The 1995 neo-noir crime film, Things to Do in Denver When You’re Dead, featuring an ensemble cast of Hollywood heavy-hitters, examines morality, honor, and justice among people who would scare most of us to death if we simply saw them on the street. The film’s unexpected story-delivery and darkly comedic scenes don’t hide its tragic moments, but , instead, lift it beyond the ordinary story of crime-from-the-criminal-perspective to that of a classic. Things to Do in Denver When You’re Dead  is a film you’ll want to watch multiple times so you can decide which of its quirky criminal characters you like best.

Andy Garcia as Jimmy the Saint, Things to Do in Denver When You’re Dead © Miramax

The film’s premise is a familiar one in crime stories: seriously bad-ass gangster wants to abandon the criminal life, go straight, and earn some good karma in the remaining time he has left, but somehow gets coerced, by someone much more dangerously bad-ass and way more powerful, into doing “one last job,” which, of course, goes terribly wrong. In Things to Do in Denver When You’re Dead, Jimmy the Saint (Andy Garcia) is a former hitman attempting to be a legitimate businessman with his Afterlife Advice services, where the terminally ill record reminiscences, advice, or other final messages for their loved ones.
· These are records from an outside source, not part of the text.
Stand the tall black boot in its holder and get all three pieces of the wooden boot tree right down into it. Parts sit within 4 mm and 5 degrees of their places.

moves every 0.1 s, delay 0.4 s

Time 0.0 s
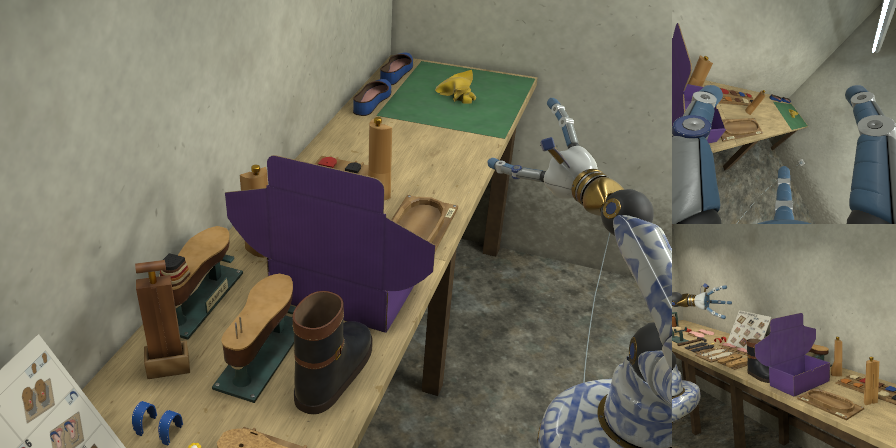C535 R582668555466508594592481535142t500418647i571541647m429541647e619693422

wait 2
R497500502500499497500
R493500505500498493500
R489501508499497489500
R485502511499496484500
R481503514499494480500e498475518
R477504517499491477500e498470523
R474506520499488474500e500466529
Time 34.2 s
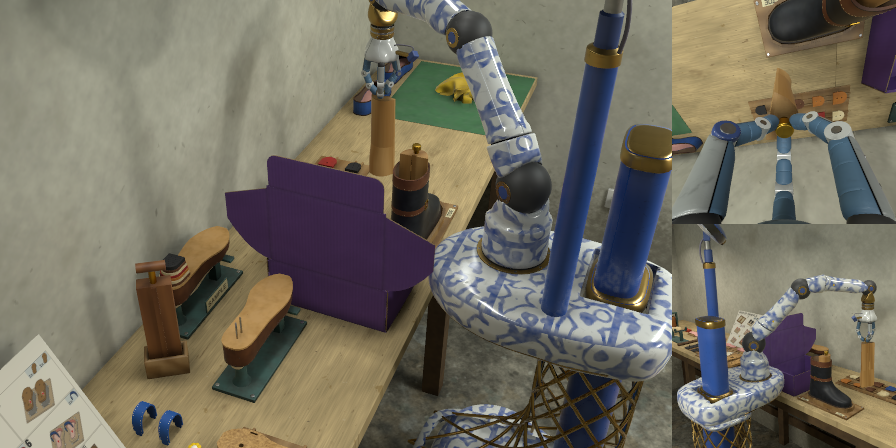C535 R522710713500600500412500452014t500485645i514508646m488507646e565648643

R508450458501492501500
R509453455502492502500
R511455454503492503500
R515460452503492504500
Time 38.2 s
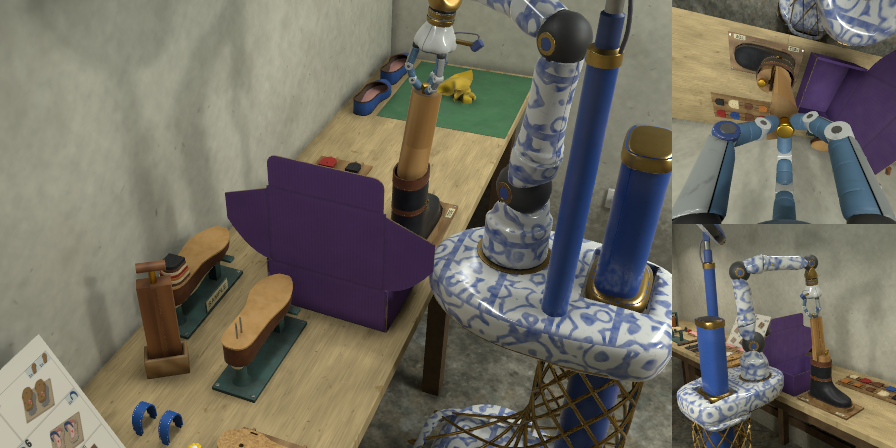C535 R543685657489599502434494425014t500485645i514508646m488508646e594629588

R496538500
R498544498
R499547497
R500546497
Unfortunately, Jimmy’s non-criminal life isn’t paying well enough to keep him solvent, and his former boss has paid off Jimmy’s debts and now wants him to do one last job.
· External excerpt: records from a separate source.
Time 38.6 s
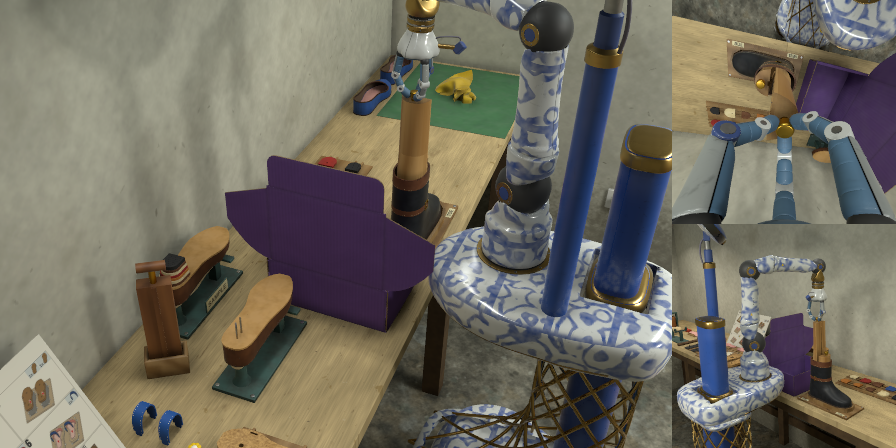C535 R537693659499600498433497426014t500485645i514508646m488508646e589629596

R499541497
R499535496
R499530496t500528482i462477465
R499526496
Narrated by Joe (Jack Warden), to anyone who’ll listen, in a malt shop, the film’s quirky start gives you a hint of the film’s compelling and unique slang while letting you know that virtually everyone involved in the story, but especially Jimmy the Saint, is already a legend.

In those days, you wanted a piece of quim, you knew where to go. You’d go with a big noise guy, you know, a cake-eater. Before you could say “beef bayonets,” you’ve got a bangtail on your arm, sweet as Dutch cheese.
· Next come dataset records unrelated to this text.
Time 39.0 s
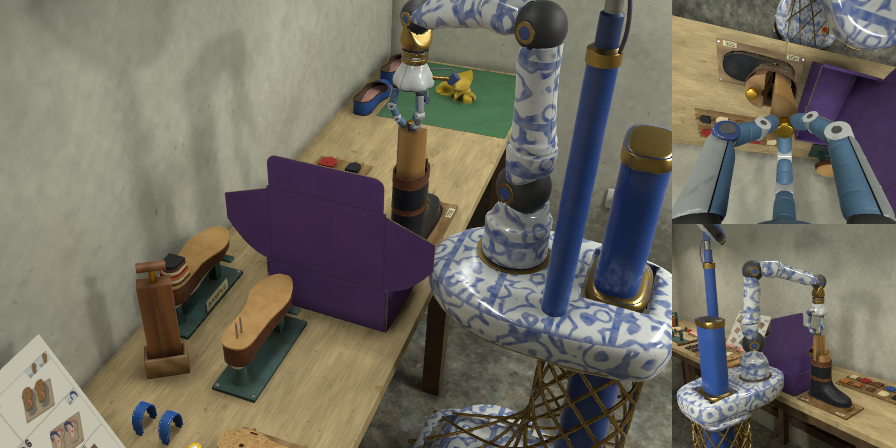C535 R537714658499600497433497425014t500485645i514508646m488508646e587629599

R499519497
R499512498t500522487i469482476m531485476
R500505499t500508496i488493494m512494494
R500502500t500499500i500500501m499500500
Christopher Walken as The Man with the Plan, Things to Do in Denver When You’re Dead © Miramax

The “big noise guy” in this film is The Man with the Plan (Christopher Walken), and he has a son, Bernard (Michael Nicolosi), who’s tried to kidnap a little girl off the school playground.

Michael Nicolosi as Bernard, Things to Do in Denver When You’re Dead © Miramax

This is not a good thing, even in their criminal world. The Man with the Plan believes that if his son Bernard were reunited with his former girlfriend, Meg, things would be like the good ol’ days, when everyone was happy, and Bernard would be “cured.”

Christopher Walken as The Man with the Plan, Sarah Trigger as former-girlfriend Meg, and Michael Nicolosi as Bernard, Things to Do in Denver When You’re Dead © Miramax

Unfortunately, Meg has a new boyfriend, and something has to be done. The Man with the Plan wants “an action,” not a “piece of work,” i.e., Jimmy is to scare the current boyfriend away from Meg and no one is to be physically hurt, let alone killed.

Christopher Walken, Things to Do in Denver When You’re Dead © Miramax

Because The Man with the Plan, confined to a wheelchair after an assassination attempt, repeatedly emphasizes that this is only an “action” and not a “piece of work,” the viewers immediately know that something is bound to go terribly wrong and that it’s going to effect all the characters in the film, not just Bernard or his former girlfriend Meg.

Gabrielle Anwar as Dagney, and Andy Garcia as Jimmy, Things to Do in Denver When You’re Dead © Miramax

Despite having met Dagney (Gabrielle Anwar), with whom he’s falling in love, and despite trying to help a friend Lucinda (Fairuza Balk) get out of the street-walking life and go straight so she doesn’t die from drugs or disease, Jimmy goes back to work for The Man with the Plan.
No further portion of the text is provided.